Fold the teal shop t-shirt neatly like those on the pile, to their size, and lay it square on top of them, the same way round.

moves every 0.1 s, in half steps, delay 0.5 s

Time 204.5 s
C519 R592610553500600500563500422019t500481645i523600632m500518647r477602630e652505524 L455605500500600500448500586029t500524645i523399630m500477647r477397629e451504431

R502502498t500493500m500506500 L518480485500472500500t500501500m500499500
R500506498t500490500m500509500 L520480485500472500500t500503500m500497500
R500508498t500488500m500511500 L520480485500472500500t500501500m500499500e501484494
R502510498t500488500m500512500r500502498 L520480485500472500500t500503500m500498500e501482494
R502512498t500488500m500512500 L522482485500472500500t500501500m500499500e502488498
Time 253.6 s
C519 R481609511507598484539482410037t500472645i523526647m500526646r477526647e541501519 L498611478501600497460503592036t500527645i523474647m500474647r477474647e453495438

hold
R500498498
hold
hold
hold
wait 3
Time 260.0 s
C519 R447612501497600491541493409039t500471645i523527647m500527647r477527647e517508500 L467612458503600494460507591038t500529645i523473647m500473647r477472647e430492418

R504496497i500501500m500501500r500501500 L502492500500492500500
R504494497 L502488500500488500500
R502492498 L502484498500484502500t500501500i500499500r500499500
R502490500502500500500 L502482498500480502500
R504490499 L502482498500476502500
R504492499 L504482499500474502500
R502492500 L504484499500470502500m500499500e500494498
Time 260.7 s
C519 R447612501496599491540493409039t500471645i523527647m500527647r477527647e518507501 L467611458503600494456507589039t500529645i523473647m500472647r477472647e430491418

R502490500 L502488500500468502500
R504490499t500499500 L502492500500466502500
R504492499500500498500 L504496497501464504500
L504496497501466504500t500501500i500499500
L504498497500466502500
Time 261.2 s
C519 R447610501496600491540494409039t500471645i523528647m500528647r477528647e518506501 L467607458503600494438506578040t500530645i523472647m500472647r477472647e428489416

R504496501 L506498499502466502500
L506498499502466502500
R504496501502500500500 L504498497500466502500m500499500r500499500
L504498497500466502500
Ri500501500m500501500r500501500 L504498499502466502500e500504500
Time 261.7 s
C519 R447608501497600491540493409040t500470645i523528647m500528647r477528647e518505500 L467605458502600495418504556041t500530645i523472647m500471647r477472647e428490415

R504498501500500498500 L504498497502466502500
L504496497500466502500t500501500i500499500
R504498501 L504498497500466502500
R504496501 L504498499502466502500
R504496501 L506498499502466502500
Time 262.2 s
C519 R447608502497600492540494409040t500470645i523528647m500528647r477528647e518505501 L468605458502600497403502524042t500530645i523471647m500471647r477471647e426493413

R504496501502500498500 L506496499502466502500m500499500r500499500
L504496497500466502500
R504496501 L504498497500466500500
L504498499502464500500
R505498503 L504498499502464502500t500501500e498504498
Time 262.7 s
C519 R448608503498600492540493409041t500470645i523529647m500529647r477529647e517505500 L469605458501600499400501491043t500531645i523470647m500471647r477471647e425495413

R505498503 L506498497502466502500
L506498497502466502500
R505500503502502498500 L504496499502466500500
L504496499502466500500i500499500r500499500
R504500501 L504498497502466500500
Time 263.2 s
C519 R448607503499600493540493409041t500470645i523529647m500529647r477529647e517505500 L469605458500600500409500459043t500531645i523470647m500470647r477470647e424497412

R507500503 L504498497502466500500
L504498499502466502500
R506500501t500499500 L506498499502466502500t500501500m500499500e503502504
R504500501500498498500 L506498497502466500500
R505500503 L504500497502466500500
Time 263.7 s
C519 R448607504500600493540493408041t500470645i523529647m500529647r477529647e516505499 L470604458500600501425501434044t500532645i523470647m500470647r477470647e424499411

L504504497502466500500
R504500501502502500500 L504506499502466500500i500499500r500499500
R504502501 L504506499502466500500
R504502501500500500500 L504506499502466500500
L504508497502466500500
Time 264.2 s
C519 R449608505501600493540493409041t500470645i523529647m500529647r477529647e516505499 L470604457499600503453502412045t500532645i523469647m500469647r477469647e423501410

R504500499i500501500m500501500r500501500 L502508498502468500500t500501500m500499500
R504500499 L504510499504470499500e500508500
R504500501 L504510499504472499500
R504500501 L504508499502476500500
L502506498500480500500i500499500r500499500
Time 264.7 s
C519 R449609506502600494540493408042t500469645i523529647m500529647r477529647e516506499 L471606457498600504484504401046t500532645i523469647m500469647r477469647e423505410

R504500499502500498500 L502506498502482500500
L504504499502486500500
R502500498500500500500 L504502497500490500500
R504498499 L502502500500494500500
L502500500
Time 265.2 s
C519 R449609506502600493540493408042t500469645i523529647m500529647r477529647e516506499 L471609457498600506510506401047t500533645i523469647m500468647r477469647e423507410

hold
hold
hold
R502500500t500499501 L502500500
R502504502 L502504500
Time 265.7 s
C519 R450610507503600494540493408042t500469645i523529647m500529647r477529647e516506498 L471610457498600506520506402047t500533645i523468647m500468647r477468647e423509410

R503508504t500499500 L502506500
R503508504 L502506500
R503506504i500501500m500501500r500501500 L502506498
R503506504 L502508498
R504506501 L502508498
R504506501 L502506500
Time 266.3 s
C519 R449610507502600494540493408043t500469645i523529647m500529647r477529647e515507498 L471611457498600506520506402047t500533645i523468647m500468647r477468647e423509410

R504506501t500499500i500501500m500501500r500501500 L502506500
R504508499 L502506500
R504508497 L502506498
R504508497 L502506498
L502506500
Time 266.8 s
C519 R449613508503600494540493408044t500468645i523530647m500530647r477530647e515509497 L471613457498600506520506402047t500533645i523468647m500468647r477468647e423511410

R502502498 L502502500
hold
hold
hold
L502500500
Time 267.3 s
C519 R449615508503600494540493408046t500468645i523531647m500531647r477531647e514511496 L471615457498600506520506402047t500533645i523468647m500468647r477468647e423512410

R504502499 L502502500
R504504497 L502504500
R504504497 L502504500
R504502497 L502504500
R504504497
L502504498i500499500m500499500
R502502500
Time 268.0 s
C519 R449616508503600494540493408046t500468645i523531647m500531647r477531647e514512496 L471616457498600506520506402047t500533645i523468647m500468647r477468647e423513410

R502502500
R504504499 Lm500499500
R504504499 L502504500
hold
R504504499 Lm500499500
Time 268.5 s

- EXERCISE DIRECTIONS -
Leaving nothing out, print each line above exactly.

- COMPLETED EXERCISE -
Fold the teal shop t-shirt neatly like those on the pile, to their size, and lay it square on top of them, the same way round.

moves every 0.1 s, in half steps, delay 0.5 s

Time 204.5 s
C519 R592610553500600500563500422019t500481645i523600632m500518647r477602630e652505524 L455605500500600500448500586029t500524645i523399630m500477647r477397629e451504431

R502502498t500493500m500506500 L518480485500472500500t500501500m500499500
R500506498t500490500m500509500 L520480485500472500500t500503500m500497500
R500508498t500488500m500511500 L520480485500472500500t500501500m500499500e501484494
R502510498t500488500m500512500r500502498 L520480485500472500500t500503500m500498500e501482494
R502512498t500488500m500512500 L522482485500472500500t500501500m500499500e502488498
Time 253.6 s
C519 R481609511507598484539482410037t500472645i523526647m500526646r477526647e541501519 L498611478501600497460503592036t500527645i523474647m500474647r477474647e453495438

hold
R500498498
hold
hold
hold
wait 3
Time 260.0 s
C519 R447612501497600491541493409039t500471645i523527647m500527647r477527647e517508500 L467612458503600494460507591038t500529645i523473647m500473647r477472647e430492418

R504496497i500501500m500501500r500501500 L502492500500492500500
R504494497 L502488500500488500500
R502492498 L502484498500484502500t500501500i500499500r500499500
R502490500502500500500 L502482498500480502500
R504490499 L502482498500476502500
R504492499 L504482499500474502500
R502492500 L504484499500470502500m500499500e500494498
Time 260.7 s
C519 R447612501496599491540493409039t500471645i523527647m500527647r477527647e518507501 L467611458503600494456507589039t500529645i523473647m500472647r477472647e430491418

R502490500 L502488500500468502500
R504490499t500499500 L502492500500466502500
R504492499500500498500 L504496497501464504500
L504496497501466504500t500501500i500499500
L504498497500466502500
Time 261.2 s
C519 R447610501496600491540494409039t500471645i523528647m500528647r477528647e518506501 L467607458503600494438506578040t500530645i523472647m500472647r477472647e428489416

R504496501 L506498499502466502500
L506498499502466502500
R504496501502500500500 L504498497500466502500m500499500r500499500
L504498497500466502500
Ri500501500m500501500r500501500 L504498499502466502500e500504500
Time 261.7 s
C519 R447608501497600491540493409040t500470645i523528647m500528647r477528647e518505500 L467605458502600495418504556041t500530645i523472647m500471647r477472647e428490415

R504498501500500498500 L504498497502466502500
L504496497500466502500t500501500i500499500
R504498501 L504498497500466502500
R504496501 L504498499502466502500
R504496501 L506498499502466502500
Time 262.2 s
C519 R447608502497600492540494409040t500470645i523528647m500528647r477528647e518505501 L468605458502600497403502524042t500530645i523471647m500471647r477471647e426493413

R504496501502500498500 L506496499502466502500m500499500r500499500
L504496497500466502500
R504496501 L504498497500466500500
L504498499502464500500
R505498503 L504498499502464502500t500501500e498504498
Time 262.7 s
C519 R448608503498600492540493409041t500470645i523529647m500529647r477529647e517505500 L469605458501600499400501491043t500531645i523470647m500471647r477471647e425495413

R505498503 L506498497502466502500
L506498497502466502500
R505500503502502498500 L504496499502466500500
L504496499502466500500i500499500r500499500
R504500501 L504498497502466500500
Time 263.2 s
C519 R448607503499600493540493409041t500470645i523529647m500529647r477529647e517505500 L469605458500600500409500459043t500531645i523470647m500470647r477470647e424497412

R507500503 L504498497502466500500
L504498499502466502500
R506500501t500499500 L506498499502466502500t500501500m500499500e503502504
R504500501500498498500 L506498497502466500500
R505500503 L504500497502466500500
Time 263.7 s
C519 R448607504500600493540493408041t500470645i523529647m500529647r477529647e516505499 L470604458500600501425501434044t500532645i523470647m500470647r477470647e424499411

L504504497502466500500
R504500501502502500500 L504506499502466500500i500499500r500499500
R504502501 L504506499502466500500
R504502501500500500500 L504506499502466500500
L504508497502466500500
Time 264.2 s
C519 R449608505501600493540493409041t500470645i523529647m500529647r477529647e516505499 L470604457499600503453502412045t500532645i523469647m500469647r477469647e423501410

R504500499i500501500m500501500r500501500 L502508498502468500500t500501500m500499500
R504500499 L504510499504470499500e500508500
R504500501 L504510499504472499500
R504500501 L504508499502476500500
L502506498500480500500i500499500r500499500
Time 264.7 s
C519 R449609506502600494540493408042t500469645i523529647m500529647r477529647e516506499 L471606457498600504484504401046t500532645i523469647m500469647r477469647e423505410

R504500499502500498500 L502506498502482500500
L504504499502486500500
R502500498500500500500 L504502497500490500500
R504498499 L502502500500494500500
L502500500
Time 265.2 s
C519 R449609506502600493540493408042t500469645i523529647m500529647r477529647e516506499 L471609457498600506510506401047t500533645i523469647m500468647r477469647e423507410

hold
hold
hold
R502500500t500499501 L502500500
R502504502 L502504500
Time 265.7 s
C519 R450610507503600494540493408042t500469645i523529647m500529647r477529647e516506498 L471610457498600506520506402047t500533645i523468647m500468647r477468647e423509410

R503508504t500499500 L502506500
R503508504 L502506500
R503506504i500501500m500501500r500501500 L502506498
R503506504 L502508498
R504506501 L502508498
R504506501 L502506500
Time 266.3 s
C519 R449610507502600494540493408043t500469645i523529647m500529647r477529647e515507498 L471611457498600506520506402047t500533645i523468647m500468647r477468647e423509410

R504506501t500499500i500501500m500501500r500501500 L502506500
R504508499 L502506500
R504508497 L502506498
R504508497 L502506498
L502506500
Time 266.8 s
C519 R449613508503600494540493408044t500468645i523530647m500530647r477530647e515509497 L471613457498600506520506402047t500533645i523468647m500468647r477468647e423511410

R502502498 L502502500
hold
hold
hold
L502500500
Time 267.3 s
C519 R449615508503600494540493408046t500468645i523531647m500531647r477531647e514511496 L471615457498600506520506402047t500533645i523468647m500468647r477468647e423512410

R504502499 L502502500
R504504497 L502504500
R504504497 L502504500
R504502497 L502504500
R504504497
L502504498i500499500m500499500
R502502500
Time 268.0 s
C519 R449616508503600494540493408046t500468645i523531647m500531647r477531647e514512496 L471616457498600506520506402047t500533645i523468647m500468647r477468647e423513410

R502502500
R504504499 Lm500499500
R504504499 L502504500
hold
R504504499 Lm500499500
Time 268.5 s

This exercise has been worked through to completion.